You aren't paying attention and you accidentally type a bunch of random letters on your keyboard. You want to know if you ever typed the same letter twice, or if they are all unique letters.

Task:
If you are given a string of random letters, your task is to evaluate whether any letter is repeated in the string or if you only hit unique keys while you typing.

Input Format:
A string of random letter characters (no numbers or other buttons were pressed).

Output Format:
A string that says 'Deja Vu' if any letter is repeated in the input string, or a string that says 'Unique' if there are no repeats.

Sample Input:
aaaaaaaghhhhjkll

Sample Output:
Deja Vu

Solution

Here is my solution to the above problem. Remember that there could be more than one way to solve a problem.

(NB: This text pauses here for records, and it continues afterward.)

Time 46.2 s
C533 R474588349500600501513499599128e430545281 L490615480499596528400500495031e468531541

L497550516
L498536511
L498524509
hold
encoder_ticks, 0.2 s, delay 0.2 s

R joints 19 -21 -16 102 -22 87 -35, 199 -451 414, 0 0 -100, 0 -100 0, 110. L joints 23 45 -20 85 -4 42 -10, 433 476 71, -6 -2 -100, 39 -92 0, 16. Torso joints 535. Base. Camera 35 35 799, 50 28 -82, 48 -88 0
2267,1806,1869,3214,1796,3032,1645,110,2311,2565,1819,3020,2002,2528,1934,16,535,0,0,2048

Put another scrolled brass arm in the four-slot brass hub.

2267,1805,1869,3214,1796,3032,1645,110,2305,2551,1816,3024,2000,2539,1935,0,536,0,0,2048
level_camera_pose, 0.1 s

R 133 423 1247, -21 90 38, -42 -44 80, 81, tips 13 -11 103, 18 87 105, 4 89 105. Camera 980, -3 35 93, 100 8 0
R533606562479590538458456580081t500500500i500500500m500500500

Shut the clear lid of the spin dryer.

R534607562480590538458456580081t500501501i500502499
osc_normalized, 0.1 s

If you have a more efficient or concise solution, please leave a comment.

In [1]:
x=input()
if len(set(x))<len(x):
    print("Deja Vu")
else:
    print("Unique")

Deja Vu

Explanation

My approach (or the algorithm)

The goal is to find out if there is any repetition of letters or not. We can extract all unique letters from a string and count them. If we compare this count with the count of letters in the string, we can tell whether there was any repetition or not. If there is no repetition the both counts will be the same. If there is any repitition then letter count in the string will me greater than the unique letters count.

The code

  • Extract unique letters set(x)
  • Compare letter counts using len()
  • If equal then print("Unique") else print("Deja Vu")

The problem question is picked from SoloLearn. Here is my SoloLearn code and my SoloLearn profile page.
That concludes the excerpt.